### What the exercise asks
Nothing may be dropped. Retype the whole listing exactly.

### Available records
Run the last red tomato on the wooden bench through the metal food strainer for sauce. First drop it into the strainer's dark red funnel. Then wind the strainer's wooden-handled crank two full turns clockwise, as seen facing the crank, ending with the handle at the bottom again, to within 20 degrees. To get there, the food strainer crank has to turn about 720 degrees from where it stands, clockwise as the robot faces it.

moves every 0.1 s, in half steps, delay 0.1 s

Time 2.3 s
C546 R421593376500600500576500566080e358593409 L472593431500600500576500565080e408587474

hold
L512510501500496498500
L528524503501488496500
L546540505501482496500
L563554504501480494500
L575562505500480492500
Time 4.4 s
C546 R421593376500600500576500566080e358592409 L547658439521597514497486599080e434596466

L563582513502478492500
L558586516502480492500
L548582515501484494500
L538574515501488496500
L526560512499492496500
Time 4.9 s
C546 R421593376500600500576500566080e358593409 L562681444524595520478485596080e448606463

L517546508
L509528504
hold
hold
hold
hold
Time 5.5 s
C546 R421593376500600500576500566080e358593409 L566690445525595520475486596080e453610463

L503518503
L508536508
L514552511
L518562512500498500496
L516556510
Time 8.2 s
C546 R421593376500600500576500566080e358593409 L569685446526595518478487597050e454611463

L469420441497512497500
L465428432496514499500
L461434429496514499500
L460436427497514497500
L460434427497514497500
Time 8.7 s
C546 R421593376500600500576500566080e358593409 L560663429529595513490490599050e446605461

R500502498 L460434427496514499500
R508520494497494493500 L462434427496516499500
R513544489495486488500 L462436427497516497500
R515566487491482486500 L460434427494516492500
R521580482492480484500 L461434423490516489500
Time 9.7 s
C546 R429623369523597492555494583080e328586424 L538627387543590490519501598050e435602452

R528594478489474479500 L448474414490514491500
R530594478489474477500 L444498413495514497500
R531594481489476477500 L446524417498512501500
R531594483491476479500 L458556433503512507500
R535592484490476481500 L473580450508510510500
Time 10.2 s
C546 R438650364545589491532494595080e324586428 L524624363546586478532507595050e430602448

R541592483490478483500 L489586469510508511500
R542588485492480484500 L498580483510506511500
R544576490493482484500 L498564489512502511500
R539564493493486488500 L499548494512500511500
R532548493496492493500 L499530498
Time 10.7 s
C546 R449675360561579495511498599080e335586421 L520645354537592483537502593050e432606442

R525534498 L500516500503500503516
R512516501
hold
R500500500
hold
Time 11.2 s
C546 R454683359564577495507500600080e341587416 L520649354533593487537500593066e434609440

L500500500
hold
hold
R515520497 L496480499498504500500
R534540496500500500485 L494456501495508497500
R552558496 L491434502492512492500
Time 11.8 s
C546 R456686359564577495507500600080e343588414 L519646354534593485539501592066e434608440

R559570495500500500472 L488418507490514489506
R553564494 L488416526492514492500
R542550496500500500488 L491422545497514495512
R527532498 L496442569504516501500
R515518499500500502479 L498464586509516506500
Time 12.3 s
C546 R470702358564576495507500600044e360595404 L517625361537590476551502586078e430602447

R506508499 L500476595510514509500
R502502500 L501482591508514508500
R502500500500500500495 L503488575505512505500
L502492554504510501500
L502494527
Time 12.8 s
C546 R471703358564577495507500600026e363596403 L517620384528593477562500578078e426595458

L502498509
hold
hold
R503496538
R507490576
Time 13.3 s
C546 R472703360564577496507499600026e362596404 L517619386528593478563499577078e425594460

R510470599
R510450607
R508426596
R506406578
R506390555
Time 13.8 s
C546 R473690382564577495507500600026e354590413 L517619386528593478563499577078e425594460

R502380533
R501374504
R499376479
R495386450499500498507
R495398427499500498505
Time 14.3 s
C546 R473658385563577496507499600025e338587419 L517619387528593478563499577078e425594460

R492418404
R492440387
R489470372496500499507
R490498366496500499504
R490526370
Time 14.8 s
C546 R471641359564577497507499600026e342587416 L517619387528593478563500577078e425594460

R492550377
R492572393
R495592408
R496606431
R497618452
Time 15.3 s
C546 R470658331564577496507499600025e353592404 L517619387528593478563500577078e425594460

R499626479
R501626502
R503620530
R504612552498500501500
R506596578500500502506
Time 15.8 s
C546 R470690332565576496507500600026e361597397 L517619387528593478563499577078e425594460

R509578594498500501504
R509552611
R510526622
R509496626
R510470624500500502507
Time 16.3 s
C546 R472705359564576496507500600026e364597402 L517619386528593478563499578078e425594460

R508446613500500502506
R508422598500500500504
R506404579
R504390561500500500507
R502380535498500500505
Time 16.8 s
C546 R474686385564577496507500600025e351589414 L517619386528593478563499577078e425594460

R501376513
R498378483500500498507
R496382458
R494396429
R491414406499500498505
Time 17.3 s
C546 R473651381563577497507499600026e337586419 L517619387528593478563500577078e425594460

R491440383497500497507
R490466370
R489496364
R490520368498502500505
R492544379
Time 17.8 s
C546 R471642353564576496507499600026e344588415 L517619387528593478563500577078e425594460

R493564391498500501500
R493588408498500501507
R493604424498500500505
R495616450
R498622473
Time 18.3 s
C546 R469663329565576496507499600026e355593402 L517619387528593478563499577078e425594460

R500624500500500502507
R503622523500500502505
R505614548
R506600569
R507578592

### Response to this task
Run the last red tomato on the wooden bench through the metal food strainer for sauce. First drop it into the strainer's dark red funnel. Then wind the strainer's wooden-handled crank two full turns clockwise, as seen facing the crank, ending with the handle at the bottom again, to within 20 degrees. To get there, the food strainer crank has to turn about 720 degrees from where it stands, clockwise as the robot faces it.

moves every 0.1 s, in half steps, delay 0.1 s

Time 2.3 s
C546 R421593376500600500576500566080e358593409 L472593431500600500576500565080e408587474

hold
L512510501500496498500
L528524503501488496500
L546540505501482496500
L563554504501480494500
L575562505500480492500
Time 4.4 s
C546 R421593376500600500576500566080e358592409 L547658439521597514497486599080e434596466

L563582513502478492500
L558586516502480492500
L548582515501484494500
L538574515501488496500
L526560512499492496500
Time 4.9 s
C546 R421593376500600500576500566080e358593409 L562681444524595520478485596080e448606463

L517546508
L509528504
hold
hold
hold
hold
Time 5.5 s
C546 R421593376500600500576500566080e358593409 L566690445525595520475486596080e453610463

L503518503
L508536508
L514552511
L518562512500498500496
L516556510
Time 8.2 s
C546 R421593376500600500576500566080e358593409 L569685446526595518478487597050e454611463

L469420441497512497500
L465428432496514499500
L461434429496514499500
L460436427497514497500
L460434427497514497500
Time 8.7 s
C546 R421593376500600500576500566080e358593409 L560663429529595513490490599050e446605461

R500502498 L460434427496514499500
R508520494497494493500 L462434427496516499500
R513544489495486488500 L462436427497516497500
R515566487491482486500 L460434427494516492500
R521580482492480484500 L461434423490516489500
Time 9.7 s
C546 R429623369523597492555494583080e328586424 L538627387543590490519501598050e435602452

R528594478489474479500 L448474414490514491500
R530594478489474477500 L444498413495514497500
R531594481489476477500 L446524417498512501500
R531594483491476479500 L458556433503512507500
R535592484490476481500 L473580450508510510500
Time 10.2 s
C546 R438650364545589491532494595080e324586428 L524624363546586478532507595050e430602448

R541592483490478483500 L489586469510508511500
R542588485492480484500 L498580483510506511500
R544576490493482484500 L498564489512502511500
R539564493493486488500 L499548494512500511500
R532548493496492493500 L499530498
Time 10.7 s
C546 R449675360561579495511498599080e335586421 L520645354537592483537502593050e432606442

R525534498 L500516500503500503516
R512516501
hold
R500500500
hold
Time 11.2 s
C546 R454683359564577495507500600080e341587416 L520649354533593487537500593066e434609440

L500500500
hold
hold
R515520497 L496480499498504500500
R534540496500500500485 L494456501495508497500
R552558496 L491434502492512492500
Time 11.8 s
C546 R456686359564577495507500600080e343588414 L519646354534593485539501592066e434608440

R559570495500500500472 L488418507490514489506
R553564494 L488416526492514492500
R542550496500500500488 L491422545497514495512
R527532498 L496442569504516501500
R515518499500500502479 L498464586509516506500
Time 12.3 s
C546 R470702358564576495507500600044e360595404 L517625361537590476551502586078e430602447

R506508499 L500476595510514509500
R502502500 L501482591508514508500
R502500500500500500495 L503488575505512505500
L502492554504510501500
L502494527
Time 12.8 s
C546 R471703358564577495507500600026e363596403 L517620384528593477562500578078e426595458

L502498509
hold
hold
R503496538
R507490576
Time 13.3 s
C546 R472703360564577496507499600026e362596404 L517619386528593478563499577078e425594460

R510470599
R510450607
R508426596
R506406578
R506390555
Time 13.8 s
C546 R473690382564577495507500600026e354590413 L517619386528593478563499577078e425594460

R502380533
R501374504
R499376479
R495386450499500498507
R495398427499500498505
Time 14.3 s
C546 R473658385563577496507499600025e338587419 L517619387528593478563499577078e425594460

R492418404
R492440387
R489470372496500499507
R490498366496500499504
R490526370
Time 14.8 s
C546 R471641359564577497507499600026e342587416 L517619387528593478563500577078e425594460

R492550377
R492572393
R495592408
R496606431
R497618452
Time 15.3 s
C546 R470658331564577496507499600025e353592404 L517619387528593478563500577078e425594460

R499626479
R501626502
R503620530
R504612552498500501500
R506596578500500502506
Time 15.8 s
C546 R470690332565576496507500600026e361597397 L517619387528593478563499577078e425594460

R509578594498500501504
R509552611
R510526622
R509496626
R510470624500500502507
Time 16.3 s
C546 R472705359564576496507500600026e364597402 L517619386528593478563499578078e425594460

R508446613500500502506
R508422598500500500504
R506404579
R504390561500500500507
R502380535498500500505
Time 16.8 s
C546 R474686385564577496507500600025e351589414 L517619386528593478563499577078e425594460

R501376513
R498378483500500498507
R496382458
R494396429
R491414406499500498505
Time 17.3 s
C546 R473651381563577497507499600026e337586419 L517619387528593478563500577078e425594460

R491440383497500497507
R490466370
R489496364
R490520368498502500505
R492544379
Time 17.8 s
C546 R471642353564576496507499600026e344588415 L517619387528593478563500577078e425594460

R493564391498500501500
R493588408498500501507
R493604424498500500505
R495616450
R498622473
Time 18.3 s
C546 R469663329565576496507499600026e355593402 L517619387528593478563499577078e425594460

R500624500500500502507
R503622523500500502505
R505614548
R506600569
R507578592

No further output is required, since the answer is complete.